Depois daquele episódio que debilitou o seu estado de alma, demandou, rua fora, sobre um manto de folhagem morta que se misturava com detritos caídos de contentores a abarrotar de lixo. Mais adiante foi surpreendido por uma barricada de rua formada por uma mescla de políticos de ocasião. Um bando de inúteis, cabeludos mal encarados, com calças à boca de sino, que controlavam carros e peões à procura de fascistas. A maioria delinquentes e vadios que, sob as capas partidárias, semeavam a desordem. À mistura com gritos de "terra a quem a trabalha" intimidavam e identificavam os transeuntes, entoando outros slogans progressistas alusivos ao momento e à liberdade. Uma forma revolucionária que, para ele era novidade, mas, ainda assim, colaborou com horda tentando evitar males maiores. 
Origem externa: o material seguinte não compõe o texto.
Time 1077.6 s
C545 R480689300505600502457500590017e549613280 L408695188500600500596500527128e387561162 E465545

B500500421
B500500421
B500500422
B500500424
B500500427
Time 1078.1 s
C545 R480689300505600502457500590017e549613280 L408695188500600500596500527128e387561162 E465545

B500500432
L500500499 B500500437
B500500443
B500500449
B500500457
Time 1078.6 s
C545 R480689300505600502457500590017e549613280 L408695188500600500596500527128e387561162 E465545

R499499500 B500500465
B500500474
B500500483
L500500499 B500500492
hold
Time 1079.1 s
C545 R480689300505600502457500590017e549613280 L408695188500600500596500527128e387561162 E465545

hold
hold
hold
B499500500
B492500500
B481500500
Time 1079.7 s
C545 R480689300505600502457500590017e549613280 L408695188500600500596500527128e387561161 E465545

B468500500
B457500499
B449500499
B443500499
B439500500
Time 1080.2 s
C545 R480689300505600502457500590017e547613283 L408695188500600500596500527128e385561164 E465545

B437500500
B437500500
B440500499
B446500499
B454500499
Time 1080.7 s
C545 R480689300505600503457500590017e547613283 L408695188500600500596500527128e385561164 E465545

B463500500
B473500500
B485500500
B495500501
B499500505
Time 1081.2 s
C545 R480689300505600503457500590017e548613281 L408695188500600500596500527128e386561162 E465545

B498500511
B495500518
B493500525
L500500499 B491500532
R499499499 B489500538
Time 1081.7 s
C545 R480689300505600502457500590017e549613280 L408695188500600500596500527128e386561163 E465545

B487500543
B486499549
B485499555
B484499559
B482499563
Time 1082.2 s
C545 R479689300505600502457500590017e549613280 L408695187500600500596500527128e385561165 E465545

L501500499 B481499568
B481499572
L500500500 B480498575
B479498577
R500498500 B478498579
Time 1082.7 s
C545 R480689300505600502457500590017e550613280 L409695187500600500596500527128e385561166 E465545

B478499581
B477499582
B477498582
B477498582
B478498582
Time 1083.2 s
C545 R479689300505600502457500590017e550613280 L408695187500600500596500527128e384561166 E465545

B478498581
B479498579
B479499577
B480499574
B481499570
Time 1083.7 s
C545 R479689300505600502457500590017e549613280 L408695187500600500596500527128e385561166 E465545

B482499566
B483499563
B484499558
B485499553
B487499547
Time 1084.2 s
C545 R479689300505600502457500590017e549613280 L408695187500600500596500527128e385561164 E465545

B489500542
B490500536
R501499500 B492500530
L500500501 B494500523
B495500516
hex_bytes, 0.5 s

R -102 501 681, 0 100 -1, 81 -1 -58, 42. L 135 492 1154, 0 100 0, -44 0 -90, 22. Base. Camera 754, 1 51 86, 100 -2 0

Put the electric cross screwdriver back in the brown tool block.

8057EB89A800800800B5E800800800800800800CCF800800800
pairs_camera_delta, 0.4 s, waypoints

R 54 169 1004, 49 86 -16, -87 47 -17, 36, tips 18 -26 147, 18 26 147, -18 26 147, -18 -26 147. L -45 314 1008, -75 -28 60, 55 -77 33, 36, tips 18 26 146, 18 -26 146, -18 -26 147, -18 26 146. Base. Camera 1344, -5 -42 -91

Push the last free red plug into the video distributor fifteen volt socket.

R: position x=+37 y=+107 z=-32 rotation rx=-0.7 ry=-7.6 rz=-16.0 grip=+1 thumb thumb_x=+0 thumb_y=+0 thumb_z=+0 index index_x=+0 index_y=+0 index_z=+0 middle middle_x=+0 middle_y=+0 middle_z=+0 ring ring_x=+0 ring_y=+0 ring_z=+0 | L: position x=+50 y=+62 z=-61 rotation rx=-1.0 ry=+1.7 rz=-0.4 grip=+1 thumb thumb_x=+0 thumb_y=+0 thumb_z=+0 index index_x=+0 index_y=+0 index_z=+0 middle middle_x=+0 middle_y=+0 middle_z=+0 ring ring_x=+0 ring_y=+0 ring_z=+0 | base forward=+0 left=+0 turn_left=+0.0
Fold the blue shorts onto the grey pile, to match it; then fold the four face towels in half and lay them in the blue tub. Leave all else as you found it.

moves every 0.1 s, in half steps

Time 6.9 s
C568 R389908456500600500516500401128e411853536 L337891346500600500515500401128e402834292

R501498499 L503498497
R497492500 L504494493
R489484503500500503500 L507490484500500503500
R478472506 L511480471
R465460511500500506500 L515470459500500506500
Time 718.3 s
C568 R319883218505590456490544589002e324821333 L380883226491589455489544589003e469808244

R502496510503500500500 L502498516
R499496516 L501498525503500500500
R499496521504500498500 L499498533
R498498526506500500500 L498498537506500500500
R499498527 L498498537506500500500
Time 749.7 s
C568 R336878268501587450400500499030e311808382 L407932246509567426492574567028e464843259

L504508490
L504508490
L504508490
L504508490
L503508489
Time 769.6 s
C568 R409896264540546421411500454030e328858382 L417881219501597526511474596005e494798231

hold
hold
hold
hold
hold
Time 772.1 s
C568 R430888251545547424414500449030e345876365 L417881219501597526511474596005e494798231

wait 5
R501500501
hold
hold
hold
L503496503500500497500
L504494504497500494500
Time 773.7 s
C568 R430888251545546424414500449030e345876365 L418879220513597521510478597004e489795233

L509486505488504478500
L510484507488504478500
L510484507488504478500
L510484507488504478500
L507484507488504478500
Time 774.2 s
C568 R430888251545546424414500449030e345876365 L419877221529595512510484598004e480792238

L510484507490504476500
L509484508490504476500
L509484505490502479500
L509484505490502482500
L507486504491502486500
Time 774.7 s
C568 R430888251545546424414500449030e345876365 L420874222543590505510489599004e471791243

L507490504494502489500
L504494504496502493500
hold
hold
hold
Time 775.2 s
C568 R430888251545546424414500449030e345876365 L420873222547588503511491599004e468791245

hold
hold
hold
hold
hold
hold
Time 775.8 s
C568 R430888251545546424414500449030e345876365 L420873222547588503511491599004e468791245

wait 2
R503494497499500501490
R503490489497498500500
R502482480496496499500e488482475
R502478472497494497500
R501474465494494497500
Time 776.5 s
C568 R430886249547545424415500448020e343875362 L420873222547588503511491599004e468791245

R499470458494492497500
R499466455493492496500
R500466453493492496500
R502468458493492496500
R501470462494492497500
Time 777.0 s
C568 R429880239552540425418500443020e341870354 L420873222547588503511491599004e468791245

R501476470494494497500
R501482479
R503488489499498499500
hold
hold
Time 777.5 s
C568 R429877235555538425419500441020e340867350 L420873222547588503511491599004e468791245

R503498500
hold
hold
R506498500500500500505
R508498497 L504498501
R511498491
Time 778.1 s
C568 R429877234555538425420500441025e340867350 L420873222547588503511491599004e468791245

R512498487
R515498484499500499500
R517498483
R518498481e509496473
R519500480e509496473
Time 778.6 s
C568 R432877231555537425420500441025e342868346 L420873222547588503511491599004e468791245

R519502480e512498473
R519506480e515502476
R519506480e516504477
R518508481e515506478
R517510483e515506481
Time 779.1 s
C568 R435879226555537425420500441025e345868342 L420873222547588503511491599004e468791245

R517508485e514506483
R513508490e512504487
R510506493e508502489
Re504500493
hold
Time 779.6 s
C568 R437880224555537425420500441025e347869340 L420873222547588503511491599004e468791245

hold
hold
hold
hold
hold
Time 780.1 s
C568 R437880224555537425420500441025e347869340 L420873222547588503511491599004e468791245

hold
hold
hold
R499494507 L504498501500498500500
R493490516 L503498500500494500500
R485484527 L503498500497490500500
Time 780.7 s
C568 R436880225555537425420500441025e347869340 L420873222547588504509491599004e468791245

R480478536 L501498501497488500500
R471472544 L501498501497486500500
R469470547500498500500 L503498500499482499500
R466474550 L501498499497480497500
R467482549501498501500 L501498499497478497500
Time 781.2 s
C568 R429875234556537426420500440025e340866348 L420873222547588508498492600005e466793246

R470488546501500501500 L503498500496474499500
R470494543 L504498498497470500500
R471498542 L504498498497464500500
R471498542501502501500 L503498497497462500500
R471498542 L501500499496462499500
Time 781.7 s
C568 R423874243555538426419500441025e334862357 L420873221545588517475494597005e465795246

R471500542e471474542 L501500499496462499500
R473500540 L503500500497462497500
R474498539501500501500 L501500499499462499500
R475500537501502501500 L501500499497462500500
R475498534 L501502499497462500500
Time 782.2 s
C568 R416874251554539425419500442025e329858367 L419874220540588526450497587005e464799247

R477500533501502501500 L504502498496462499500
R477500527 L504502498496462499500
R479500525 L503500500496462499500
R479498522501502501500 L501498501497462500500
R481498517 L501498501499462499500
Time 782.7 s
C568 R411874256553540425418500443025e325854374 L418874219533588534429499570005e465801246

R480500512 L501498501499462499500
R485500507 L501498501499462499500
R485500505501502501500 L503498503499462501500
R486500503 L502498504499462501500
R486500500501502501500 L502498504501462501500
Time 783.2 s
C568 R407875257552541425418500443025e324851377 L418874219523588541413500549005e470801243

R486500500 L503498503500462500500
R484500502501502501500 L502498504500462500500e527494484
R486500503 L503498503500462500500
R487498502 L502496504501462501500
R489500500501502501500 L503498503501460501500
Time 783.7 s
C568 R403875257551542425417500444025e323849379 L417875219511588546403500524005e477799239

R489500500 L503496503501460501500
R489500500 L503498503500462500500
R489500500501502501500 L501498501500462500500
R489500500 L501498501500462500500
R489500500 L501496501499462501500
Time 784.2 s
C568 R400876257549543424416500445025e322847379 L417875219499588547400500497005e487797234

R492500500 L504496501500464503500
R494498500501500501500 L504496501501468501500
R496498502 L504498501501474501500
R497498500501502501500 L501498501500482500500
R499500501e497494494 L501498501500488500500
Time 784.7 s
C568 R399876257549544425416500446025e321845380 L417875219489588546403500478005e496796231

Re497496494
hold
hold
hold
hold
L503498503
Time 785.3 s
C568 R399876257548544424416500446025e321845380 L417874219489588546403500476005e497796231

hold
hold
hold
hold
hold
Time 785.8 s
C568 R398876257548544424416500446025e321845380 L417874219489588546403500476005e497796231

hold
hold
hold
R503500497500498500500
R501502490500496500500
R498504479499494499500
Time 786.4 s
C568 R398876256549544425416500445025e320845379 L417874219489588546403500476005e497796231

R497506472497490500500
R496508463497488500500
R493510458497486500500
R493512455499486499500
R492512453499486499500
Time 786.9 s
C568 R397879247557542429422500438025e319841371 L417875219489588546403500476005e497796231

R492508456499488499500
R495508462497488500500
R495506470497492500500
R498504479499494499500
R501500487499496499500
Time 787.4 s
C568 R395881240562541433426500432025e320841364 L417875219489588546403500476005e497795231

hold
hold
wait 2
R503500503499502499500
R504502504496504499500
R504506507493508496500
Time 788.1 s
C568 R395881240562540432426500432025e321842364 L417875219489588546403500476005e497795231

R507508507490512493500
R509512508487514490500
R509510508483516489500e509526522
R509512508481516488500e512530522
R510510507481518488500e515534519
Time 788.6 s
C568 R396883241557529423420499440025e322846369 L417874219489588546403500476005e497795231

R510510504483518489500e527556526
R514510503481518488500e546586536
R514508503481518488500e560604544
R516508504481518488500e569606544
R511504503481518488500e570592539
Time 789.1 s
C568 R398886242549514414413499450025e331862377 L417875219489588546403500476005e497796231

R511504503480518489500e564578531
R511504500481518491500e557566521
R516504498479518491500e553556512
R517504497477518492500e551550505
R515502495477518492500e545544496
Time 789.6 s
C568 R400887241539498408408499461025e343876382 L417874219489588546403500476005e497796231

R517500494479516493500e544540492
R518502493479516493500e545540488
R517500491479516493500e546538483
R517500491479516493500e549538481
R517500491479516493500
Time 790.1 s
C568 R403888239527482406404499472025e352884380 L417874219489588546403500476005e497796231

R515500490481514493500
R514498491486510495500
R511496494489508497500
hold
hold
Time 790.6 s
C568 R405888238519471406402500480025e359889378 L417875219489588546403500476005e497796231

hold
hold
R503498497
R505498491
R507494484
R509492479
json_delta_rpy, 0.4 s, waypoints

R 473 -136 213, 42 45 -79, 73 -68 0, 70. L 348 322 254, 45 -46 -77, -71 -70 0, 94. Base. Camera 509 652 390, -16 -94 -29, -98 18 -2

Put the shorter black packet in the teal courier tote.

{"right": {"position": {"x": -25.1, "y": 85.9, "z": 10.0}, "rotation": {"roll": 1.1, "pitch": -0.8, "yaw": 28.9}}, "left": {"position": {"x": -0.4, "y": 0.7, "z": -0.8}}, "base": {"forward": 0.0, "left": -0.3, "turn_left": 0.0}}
Enquanto deambulava naquele cenário decadente, acendeu mais um cigarro saboreando o prazer das baforadas como se a nicotina o ajudasse a equacionar novo rumo para a sua vida. O vício do tabaco era mais uma pesada herança da vivência colonial que agora lhe parecia difícil de combater. Acendia um cigarro com o outro quase sem dar por isso, nem sequer equacionava os malefícios que tal prática lhe poderia causar à saúde. Contudo, quando pensava no assunto, prometia, a si próprio, fazer os possíveis para tentar recuperar a liberdade em relação ao vício. 
Na continuação da deambulação, André Sargaço deteve-se na sua vivência militar e chegou à conclusão que perdera os melhores três anos da sua juventude a troco de nada e ao serviço de uma causa que não servira ninguém. Como se o castigo já não bastasse, logo que pisou o território continental ficou entregue a si próprio. Abandonado pelo Regime Democrático nem sequer podia invocar a sua condição de combatente para não ser acusado de colaborador do regime fascista, como fora intitulado naquela barricada de rua. 
Lamentavelmente é talvez, e não só nesse período revolucionário como mais tarde com o regime democrático consolidado, o único país do mundo a desprezar os seus combatentes.